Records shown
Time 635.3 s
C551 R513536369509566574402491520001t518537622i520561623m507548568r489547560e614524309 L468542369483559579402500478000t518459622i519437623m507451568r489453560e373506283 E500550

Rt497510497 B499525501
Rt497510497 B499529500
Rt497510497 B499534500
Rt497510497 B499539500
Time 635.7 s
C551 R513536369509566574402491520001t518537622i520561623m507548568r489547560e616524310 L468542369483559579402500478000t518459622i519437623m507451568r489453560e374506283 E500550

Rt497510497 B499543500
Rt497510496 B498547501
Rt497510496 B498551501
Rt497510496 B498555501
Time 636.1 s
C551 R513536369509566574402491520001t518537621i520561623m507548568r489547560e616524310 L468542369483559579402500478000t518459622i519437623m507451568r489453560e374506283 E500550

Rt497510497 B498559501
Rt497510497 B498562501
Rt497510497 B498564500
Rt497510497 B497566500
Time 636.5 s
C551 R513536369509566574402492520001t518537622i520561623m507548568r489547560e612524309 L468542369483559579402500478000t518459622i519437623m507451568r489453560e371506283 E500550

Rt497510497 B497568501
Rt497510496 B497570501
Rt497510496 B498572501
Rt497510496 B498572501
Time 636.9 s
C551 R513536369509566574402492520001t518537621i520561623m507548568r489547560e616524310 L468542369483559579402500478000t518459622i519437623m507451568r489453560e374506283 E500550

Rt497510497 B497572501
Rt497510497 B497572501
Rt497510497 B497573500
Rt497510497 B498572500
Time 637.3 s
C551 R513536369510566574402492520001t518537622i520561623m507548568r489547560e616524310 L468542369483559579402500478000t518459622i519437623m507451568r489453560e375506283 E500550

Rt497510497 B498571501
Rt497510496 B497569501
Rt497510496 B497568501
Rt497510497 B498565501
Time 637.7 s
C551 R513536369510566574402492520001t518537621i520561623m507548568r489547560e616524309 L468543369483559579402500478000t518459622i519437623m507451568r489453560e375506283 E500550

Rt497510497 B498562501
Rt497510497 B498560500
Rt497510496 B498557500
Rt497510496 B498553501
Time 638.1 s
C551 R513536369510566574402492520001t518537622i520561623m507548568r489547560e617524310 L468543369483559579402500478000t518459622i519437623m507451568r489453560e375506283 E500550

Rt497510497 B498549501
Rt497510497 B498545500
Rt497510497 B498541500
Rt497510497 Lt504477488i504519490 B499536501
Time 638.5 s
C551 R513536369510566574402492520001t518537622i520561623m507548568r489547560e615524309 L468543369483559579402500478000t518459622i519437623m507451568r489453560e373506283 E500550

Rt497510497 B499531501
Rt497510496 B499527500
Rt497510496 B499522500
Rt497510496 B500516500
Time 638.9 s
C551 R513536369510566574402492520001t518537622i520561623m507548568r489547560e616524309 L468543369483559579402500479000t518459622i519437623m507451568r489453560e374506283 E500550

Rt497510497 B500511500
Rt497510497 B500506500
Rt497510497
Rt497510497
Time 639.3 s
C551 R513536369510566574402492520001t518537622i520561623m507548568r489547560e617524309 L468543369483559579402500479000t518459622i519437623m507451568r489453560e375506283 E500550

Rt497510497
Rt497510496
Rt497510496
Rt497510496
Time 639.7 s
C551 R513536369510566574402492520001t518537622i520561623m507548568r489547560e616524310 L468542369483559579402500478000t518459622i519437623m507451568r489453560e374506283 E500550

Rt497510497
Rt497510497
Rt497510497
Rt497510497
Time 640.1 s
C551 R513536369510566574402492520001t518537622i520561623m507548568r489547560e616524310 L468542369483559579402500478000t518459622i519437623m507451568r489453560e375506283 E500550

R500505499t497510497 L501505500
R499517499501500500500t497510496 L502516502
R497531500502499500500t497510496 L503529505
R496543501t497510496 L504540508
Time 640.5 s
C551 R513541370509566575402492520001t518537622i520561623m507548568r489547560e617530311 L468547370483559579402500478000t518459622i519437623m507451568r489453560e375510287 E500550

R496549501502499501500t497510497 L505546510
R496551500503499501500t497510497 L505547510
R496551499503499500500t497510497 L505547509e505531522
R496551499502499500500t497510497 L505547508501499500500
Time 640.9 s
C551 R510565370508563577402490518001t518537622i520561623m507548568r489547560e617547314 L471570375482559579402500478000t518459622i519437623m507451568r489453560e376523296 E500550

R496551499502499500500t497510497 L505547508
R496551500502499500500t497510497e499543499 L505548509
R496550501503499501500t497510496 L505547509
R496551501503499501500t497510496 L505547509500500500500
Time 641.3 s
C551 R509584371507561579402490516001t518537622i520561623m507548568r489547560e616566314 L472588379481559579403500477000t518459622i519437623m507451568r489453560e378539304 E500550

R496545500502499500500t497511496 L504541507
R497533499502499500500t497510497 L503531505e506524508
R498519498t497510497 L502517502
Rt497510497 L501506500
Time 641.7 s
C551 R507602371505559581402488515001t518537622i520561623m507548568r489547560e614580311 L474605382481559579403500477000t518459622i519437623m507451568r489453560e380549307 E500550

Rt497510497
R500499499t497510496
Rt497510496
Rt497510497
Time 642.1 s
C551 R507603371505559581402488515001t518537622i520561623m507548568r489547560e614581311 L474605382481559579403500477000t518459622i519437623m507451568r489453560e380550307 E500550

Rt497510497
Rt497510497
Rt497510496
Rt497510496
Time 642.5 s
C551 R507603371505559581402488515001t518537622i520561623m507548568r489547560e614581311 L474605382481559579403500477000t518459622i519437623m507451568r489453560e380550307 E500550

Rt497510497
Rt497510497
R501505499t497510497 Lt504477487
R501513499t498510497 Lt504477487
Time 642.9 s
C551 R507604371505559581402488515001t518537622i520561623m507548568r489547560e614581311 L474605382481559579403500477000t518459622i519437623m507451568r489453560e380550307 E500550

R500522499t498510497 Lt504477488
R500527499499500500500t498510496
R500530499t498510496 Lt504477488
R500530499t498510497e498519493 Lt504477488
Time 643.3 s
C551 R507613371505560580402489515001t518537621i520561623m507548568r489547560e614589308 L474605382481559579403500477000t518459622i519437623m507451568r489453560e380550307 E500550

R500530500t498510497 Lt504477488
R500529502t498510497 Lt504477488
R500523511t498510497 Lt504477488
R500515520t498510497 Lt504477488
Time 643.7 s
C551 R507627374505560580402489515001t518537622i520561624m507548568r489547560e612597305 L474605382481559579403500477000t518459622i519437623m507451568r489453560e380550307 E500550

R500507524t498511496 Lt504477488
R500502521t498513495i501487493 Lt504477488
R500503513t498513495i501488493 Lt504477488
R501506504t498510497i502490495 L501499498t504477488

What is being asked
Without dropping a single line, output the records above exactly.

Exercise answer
Time 635.3 s
C551 R513536369509566574402491520001t518537622i520561623m507548568r489547560e614524309 L468542369483559579402500478000t518459622i519437623m507451568r489453560e373506283 E500550

Rt497510497 B499525501
Rt497510497 B499529500
Rt497510497 B499534500
Rt497510497 B499539500
Time 635.7 s
C551 R513536369509566574402491520001t518537622i520561623m507548568r489547560e616524310 L468542369483559579402500478000t518459622i519437623m507451568r489453560e374506283 E500550

Rt497510497 B499543500
Rt497510496 B498547501
Rt497510496 B498551501
Rt497510496 B498555501
Time 636.1 s
C551 R513536369509566574402491520001t518537621i520561623m507548568r489547560e616524310 L468542369483559579402500478000t518459622i519437623m507451568r489453560e374506283 E500550

Rt497510497 B498559501
Rt497510497 B498562501
Rt497510497 B498564500
Rt497510497 B497566500
Time 636.5 s
C551 R513536369509566574402492520001t518537622i520561623m507548568r489547560e612524309 L468542369483559579402500478000t518459622i519437623m507451568r489453560e371506283 E500550

Rt497510497 B497568501
Rt497510496 B497570501
Rt497510496 B498572501
Rt497510496 B498572501
Time 636.9 s
C551 R513536369509566574402492520001t518537621i520561623m507548568r489547560e616524310 L468542369483559579402500478000t518459622i519437623m507451568r489453560e374506283 E500550

Rt497510497 B497572501
Rt497510497 B497572501
Rt497510497 B497573500
Rt497510497 B498572500
Time 637.3 s
C551 R513536369510566574402492520001t518537622i520561623m507548568r489547560e616524310 L468542369483559579402500478000t518459622i519437623m507451568r489453560e375506283 E500550

Rt497510497 B498571501
Rt497510496 B497569501
Rt497510496 B497568501
Rt497510497 B498565501
Time 637.7 s
C551 R513536369510566574402492520001t518537621i520561623m507548568r489547560e616524309 L468543369483559579402500478000t518459622i519437623m507451568r489453560e375506283 E500550

Rt497510497 B498562501
Rt497510497 B498560500
Rt497510496 B498557500
Rt497510496 B498553501
Time 638.1 s
C551 R513536369510566574402492520001t518537622i520561623m507548568r489547560e617524310 L468543369483559579402500478000t518459622i519437623m507451568r489453560e375506283 E500550

Rt497510497 B498549501
Rt497510497 B498545500
Rt497510497 B498541500
Rt497510497 Lt504477488i504519490 B499536501
Time 638.5 s
C551 R513536369510566574402492520001t518537622i520561623m507548568r489547560e615524309 L468543369483559579402500478000t518459622i519437623m507451568r489453560e373506283 E500550

Rt497510497 B499531501
Rt497510496 B499527500
Rt497510496 B499522500
Rt497510496 B500516500
Time 638.9 s
C551 R513536369510566574402492520001t518537622i520561623m507548568r489547560e616524309 L468543369483559579402500479000t518459622i519437623m507451568r489453560e374506283 E500550

Rt497510497 B500511500
Rt497510497 B500506500
Rt497510497
Rt497510497
Time 639.3 s
C551 R513536369510566574402492520001t518537622i520561623m507548568r489547560e617524309 L468543369483559579402500479000t518459622i519437623m507451568r489453560e375506283 E500550

Rt497510497
Rt497510496
Rt497510496
Rt497510496
Time 639.7 s
C551 R513536369510566574402492520001t518537622i520561623m507548568r489547560e616524310 L468542369483559579402500478000t518459622i519437623m507451568r489453560e374506283 E500550

Rt497510497
Rt497510497
Rt497510497
Rt497510497
Time 640.1 s
C551 R513536369510566574402492520001t518537622i520561623m507548568r489547560e616524310 L468542369483559579402500478000t518459622i519437623m507451568r489453560e375506283 E500550

R500505499t497510497 L501505500
R499517499501500500500t497510496 L502516502
R497531500502499500500t497510496 L503529505
R496543501t497510496 L504540508
Time 640.5 s
C551 R513541370509566575402492520001t518537622i520561623m507548568r489547560e617530311 L468547370483559579402500478000t518459622i519437623m507451568r489453560e375510287 E500550

R496549501502499501500t497510497 L505546510
R496551500503499501500t497510497 L505547510
R496551499503499500500t497510497 L505547509e505531522
R496551499502499500500t497510497 L505547508501499500500
Time 640.9 s
C551 R510565370508563577402490518001t518537622i520561623m507548568r489547560e617547314 L471570375482559579402500478000t518459622i519437623m507451568r489453560e376523296 E500550

R496551499502499500500t497510497 L505547508
R496551500502499500500t497510497e499543499 L505548509
R496550501503499501500t497510496 L505547509
R496551501503499501500t497510496 L505547509500500500500
Time 641.3 s
C551 R509584371507561579402490516001t518537622i520561623m507548568r489547560e616566314 L472588379481559579403500477000t518459622i519437623m507451568r489453560e378539304 E500550

R496545500502499500500t497511496 L504541507
R497533499502499500500t497510497 L503531505e506524508
R498519498t497510497 L502517502
Rt497510497 L501506500
Time 641.7 s
C551 R507602371505559581402488515001t518537622i520561623m507548568r489547560e614580311 L474605382481559579403500477000t518459622i519437623m507451568r489453560e380549307 E500550

Rt497510497
R500499499t497510496
Rt497510496
Rt497510497
Time 642.1 s
C551 R507603371505559581402488515001t518537622i520561623m507548568r489547560e614581311 L474605382481559579403500477000t518459622i519437623m507451568r489453560e380550307 E500550

Rt497510497
Rt497510497
Rt497510496
Rt497510496
Time 642.5 s
C551 R507603371505559581402488515001t518537622i520561623m507548568r489547560e614581311 L474605382481559579403500477000t518459622i519437623m507451568r489453560e380550307 E500550

Rt497510497
Rt497510497
R501505499t497510497 Lt504477487
R501513499t498510497 Lt504477487
Time 642.9 s
C551 R507604371505559581402488515001t518537622i520561623m507548568r489547560e614581311 L474605382481559579403500477000t518459622i519437623m507451568r489453560e380550307 E500550

R500522499t498510497 Lt504477488
R500527499499500500500t498510496
R500530499t498510496 Lt504477488
R500530499t498510497e498519493 Lt504477488
Time 643.3 s
C551 R507613371505560580402489515001t518537621i520561623m507548568r489547560e614589308 L474605382481559579403500477000t518459622i519437623m507451568r489453560e380550307 E500550

R500530500t498510497 Lt504477488
R500529502t498510497 Lt504477488
R500523511t498510497 Lt504477488
R500515520t498510497 Lt504477488
Time 643.7 s
C551 R507627374505560580402489515001t518537622i520561624m507548568r489547560e612597305 L474605382481559579403500477000t518459622i519437623m507451568r489453560e380550307 E500550

R500507524t498511496 Lt504477488
R500502521t498513495i501487493 Lt504477488
R500503513t498513495i501488493 Lt504477488
R501506504t498510497i502490495 L501499498t504477488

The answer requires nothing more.